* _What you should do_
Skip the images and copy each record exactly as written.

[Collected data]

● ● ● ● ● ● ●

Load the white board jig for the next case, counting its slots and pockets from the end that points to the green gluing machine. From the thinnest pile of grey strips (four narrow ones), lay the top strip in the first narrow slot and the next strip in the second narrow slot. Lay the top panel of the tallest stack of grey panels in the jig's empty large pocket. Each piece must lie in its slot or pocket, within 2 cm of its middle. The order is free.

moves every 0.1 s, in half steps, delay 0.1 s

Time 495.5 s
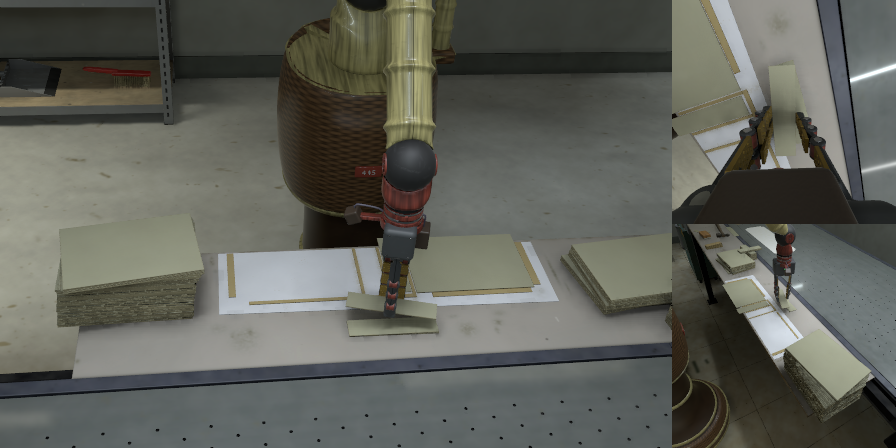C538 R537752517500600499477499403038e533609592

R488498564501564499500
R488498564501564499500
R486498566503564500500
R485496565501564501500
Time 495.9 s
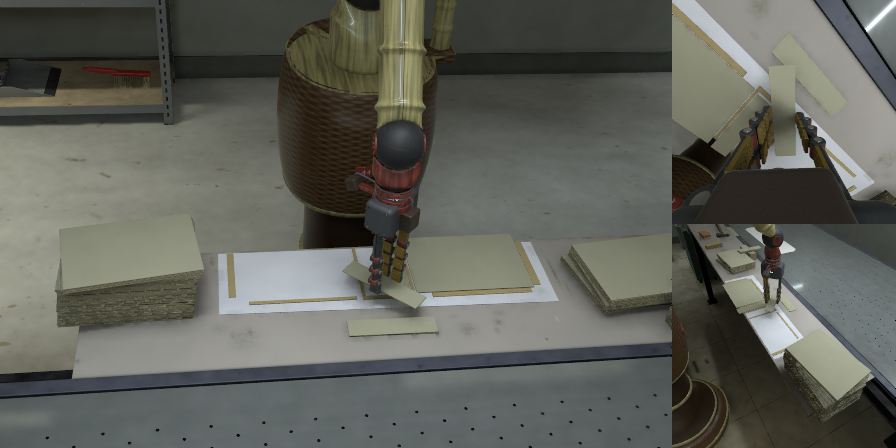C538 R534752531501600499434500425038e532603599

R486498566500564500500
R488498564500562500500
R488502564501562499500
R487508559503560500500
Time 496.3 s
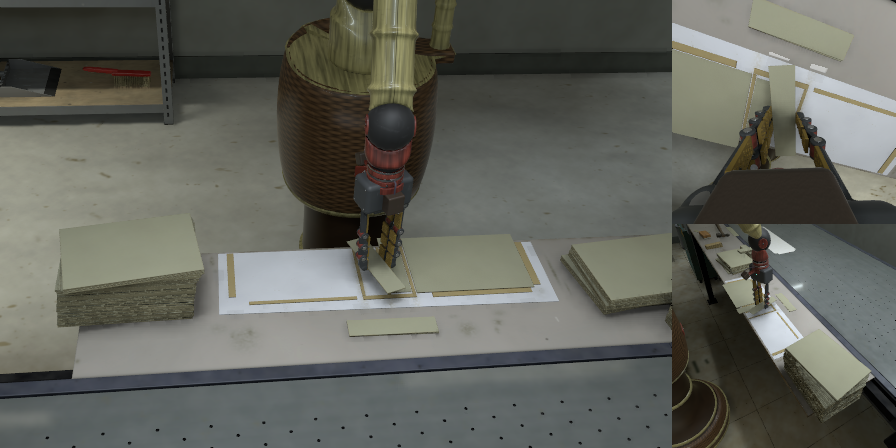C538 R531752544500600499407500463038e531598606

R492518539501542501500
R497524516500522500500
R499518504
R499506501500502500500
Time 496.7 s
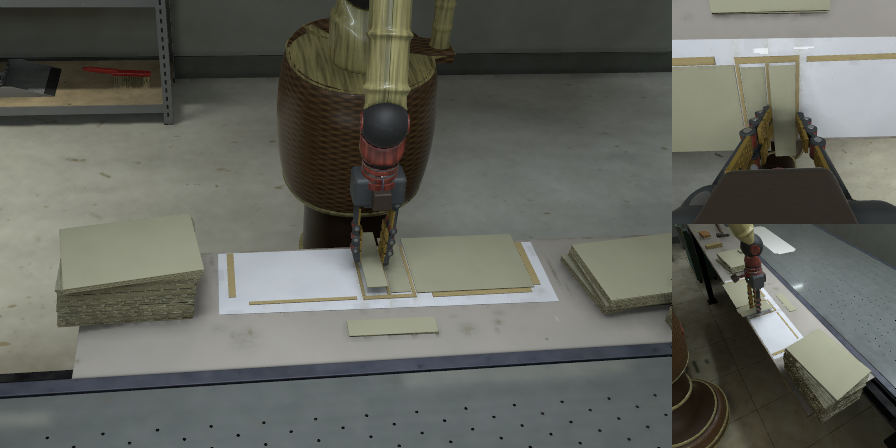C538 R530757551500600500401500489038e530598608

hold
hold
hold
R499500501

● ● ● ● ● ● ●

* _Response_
Load the white board jig for the next case, counting its slots and pockets from the end that points to the green gluing machine. From the thinnest pile of grey strips (four narrow ones), lay the top strip in the first narrow slot and the next strip in the second narrow slot. Lay the top panel of the tallest stack of grey panels in the jig's empty large pocket. Each piece must lie in its slot or pocket, within 2 cm of its middle. The order is free.

moves every 0.1 s, in half steps, delay 0.1 s

Time 495.5 s
C538 R537752517500600499477499403038e533609592

R488498564501564499500
R488498564501564499500
R486498566503564500500
R485496565501564501500
Time 495.9 s
C538 R534752531501600499434500425038e532603599

R486498566500564500500
R488498564500562500500
R488502564501562499500
R487508559503560500500
Time 496.3 s
C538 R531752544500600499407500463038e531598606

R492518539501542501500
R497524516500522500500
R499518504
R499506501500502500500
Time 496.7 s
C538 R530757551500600500401500489038e530598608

hold
hold
hold
R499500501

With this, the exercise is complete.